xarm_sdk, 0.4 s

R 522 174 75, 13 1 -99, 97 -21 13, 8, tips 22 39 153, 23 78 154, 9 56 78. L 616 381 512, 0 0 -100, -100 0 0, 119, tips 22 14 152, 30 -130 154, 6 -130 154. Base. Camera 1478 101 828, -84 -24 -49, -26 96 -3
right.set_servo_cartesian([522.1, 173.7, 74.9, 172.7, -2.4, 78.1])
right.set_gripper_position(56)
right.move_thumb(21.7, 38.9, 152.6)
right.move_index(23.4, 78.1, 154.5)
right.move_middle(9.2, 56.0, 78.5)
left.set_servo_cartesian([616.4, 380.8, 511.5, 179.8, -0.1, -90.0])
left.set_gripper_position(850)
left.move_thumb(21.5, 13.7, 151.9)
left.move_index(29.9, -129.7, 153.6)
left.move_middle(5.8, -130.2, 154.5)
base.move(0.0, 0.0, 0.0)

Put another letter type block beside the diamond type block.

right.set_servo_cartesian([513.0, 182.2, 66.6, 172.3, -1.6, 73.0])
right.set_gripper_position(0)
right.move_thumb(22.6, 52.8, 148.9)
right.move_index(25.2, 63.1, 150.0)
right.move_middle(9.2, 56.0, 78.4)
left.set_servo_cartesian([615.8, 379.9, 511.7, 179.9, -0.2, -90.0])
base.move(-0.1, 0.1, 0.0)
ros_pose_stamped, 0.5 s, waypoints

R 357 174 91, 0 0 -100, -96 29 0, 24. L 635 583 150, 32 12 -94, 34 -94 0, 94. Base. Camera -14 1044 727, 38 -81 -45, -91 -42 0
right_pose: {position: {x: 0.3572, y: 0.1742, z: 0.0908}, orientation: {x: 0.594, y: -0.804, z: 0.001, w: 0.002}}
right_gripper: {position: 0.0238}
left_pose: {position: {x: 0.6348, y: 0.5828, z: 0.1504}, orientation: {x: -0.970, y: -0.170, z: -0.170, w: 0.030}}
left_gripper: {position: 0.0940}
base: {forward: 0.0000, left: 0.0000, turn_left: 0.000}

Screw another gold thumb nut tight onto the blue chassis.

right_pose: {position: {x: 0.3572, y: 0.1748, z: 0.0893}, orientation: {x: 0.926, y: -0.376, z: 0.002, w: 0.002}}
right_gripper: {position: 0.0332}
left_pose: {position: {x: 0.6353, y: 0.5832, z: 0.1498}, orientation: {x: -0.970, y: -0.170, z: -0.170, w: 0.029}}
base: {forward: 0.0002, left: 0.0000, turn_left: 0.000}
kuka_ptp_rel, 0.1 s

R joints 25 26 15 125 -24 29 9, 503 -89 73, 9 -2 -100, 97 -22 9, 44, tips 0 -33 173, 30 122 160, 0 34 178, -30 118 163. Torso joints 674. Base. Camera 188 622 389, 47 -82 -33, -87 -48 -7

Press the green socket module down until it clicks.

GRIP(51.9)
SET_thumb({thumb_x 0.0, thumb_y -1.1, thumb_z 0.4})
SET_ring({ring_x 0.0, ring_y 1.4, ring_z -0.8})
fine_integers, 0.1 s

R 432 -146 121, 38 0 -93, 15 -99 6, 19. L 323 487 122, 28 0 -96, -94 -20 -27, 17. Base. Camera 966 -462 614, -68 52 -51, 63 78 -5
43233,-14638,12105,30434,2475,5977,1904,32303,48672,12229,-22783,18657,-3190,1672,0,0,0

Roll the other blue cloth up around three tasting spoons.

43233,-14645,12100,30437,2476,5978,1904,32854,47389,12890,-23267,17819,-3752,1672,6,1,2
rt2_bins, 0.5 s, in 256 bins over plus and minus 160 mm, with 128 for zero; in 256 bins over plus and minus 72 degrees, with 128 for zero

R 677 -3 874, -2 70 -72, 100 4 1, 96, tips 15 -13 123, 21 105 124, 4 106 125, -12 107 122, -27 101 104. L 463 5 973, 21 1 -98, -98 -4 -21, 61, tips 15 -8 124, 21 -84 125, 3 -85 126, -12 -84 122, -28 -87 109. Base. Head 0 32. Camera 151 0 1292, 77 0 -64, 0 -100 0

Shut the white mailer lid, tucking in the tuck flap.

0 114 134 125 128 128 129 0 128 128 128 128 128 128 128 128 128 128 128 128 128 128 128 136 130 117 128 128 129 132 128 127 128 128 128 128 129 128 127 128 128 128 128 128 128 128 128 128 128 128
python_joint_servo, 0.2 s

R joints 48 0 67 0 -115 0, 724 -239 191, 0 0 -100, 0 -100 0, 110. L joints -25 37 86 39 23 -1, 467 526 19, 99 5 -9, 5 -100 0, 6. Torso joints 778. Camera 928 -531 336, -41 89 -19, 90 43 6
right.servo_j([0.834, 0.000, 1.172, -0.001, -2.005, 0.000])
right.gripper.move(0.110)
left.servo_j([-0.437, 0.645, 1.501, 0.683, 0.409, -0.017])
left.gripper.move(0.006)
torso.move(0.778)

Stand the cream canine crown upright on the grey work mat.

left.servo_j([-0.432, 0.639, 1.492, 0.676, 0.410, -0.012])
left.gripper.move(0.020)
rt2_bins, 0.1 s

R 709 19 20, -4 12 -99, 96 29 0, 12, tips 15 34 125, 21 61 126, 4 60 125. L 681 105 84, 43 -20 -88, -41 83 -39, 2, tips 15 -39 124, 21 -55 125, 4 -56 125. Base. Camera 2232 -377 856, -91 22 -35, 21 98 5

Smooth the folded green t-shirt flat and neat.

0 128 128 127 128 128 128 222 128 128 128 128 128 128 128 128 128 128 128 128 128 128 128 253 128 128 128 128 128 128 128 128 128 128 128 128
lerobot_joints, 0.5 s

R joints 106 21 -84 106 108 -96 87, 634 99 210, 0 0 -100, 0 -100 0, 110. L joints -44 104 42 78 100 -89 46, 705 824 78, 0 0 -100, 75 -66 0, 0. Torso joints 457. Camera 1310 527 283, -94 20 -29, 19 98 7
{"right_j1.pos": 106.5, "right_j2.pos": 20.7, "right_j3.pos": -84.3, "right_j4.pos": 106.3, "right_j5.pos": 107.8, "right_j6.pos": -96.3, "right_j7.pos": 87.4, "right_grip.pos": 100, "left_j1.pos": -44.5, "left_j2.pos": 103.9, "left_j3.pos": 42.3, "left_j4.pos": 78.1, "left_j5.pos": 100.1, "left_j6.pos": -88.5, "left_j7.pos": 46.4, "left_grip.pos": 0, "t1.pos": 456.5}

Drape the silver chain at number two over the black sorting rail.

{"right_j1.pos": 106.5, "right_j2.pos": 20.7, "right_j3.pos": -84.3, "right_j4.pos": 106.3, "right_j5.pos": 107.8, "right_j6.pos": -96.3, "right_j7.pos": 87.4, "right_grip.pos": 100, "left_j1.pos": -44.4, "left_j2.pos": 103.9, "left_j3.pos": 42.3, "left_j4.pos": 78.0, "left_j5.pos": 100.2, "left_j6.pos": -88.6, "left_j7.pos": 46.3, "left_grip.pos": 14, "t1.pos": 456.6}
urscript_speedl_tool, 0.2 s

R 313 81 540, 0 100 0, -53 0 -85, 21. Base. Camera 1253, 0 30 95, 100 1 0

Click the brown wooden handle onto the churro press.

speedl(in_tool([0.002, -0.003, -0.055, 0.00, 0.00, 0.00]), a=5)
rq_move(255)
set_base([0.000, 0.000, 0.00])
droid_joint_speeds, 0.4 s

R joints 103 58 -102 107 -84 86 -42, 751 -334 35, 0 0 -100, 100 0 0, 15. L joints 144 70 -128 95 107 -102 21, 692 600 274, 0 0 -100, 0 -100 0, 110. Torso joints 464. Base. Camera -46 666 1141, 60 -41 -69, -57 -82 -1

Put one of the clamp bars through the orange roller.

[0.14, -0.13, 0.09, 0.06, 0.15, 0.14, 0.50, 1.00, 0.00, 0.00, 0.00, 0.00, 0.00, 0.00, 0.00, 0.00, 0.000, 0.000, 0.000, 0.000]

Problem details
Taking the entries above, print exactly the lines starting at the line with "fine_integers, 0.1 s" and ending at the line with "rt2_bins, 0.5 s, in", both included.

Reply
fine_integers, 0.1 s

R 432 -146 121, 38 0 -93, 15 -99 6, 19. L 323 487 122, 28 0 -96, -94 -20 -27, 17. Base. Camera 966 -462 614, -68 52 -51, 63 78 -5
43233,-14638,12105,30434,2475,5977,1904,32303,48672,12229,-22783,18657,-3190,1672,0,0,0

Roll the other blue cloth up around three tasting spoons.

43233,-14645,12100,30437,2476,5978,1904,32854,47389,12890,-23267,17819,-3752,1672,6,1,2
rt2_bins, 0.5 s, in 256 bins over plus and minus 160 mm, with 128 for zero; in 256 bins over plus and minus 72 degrees, with 128 for zero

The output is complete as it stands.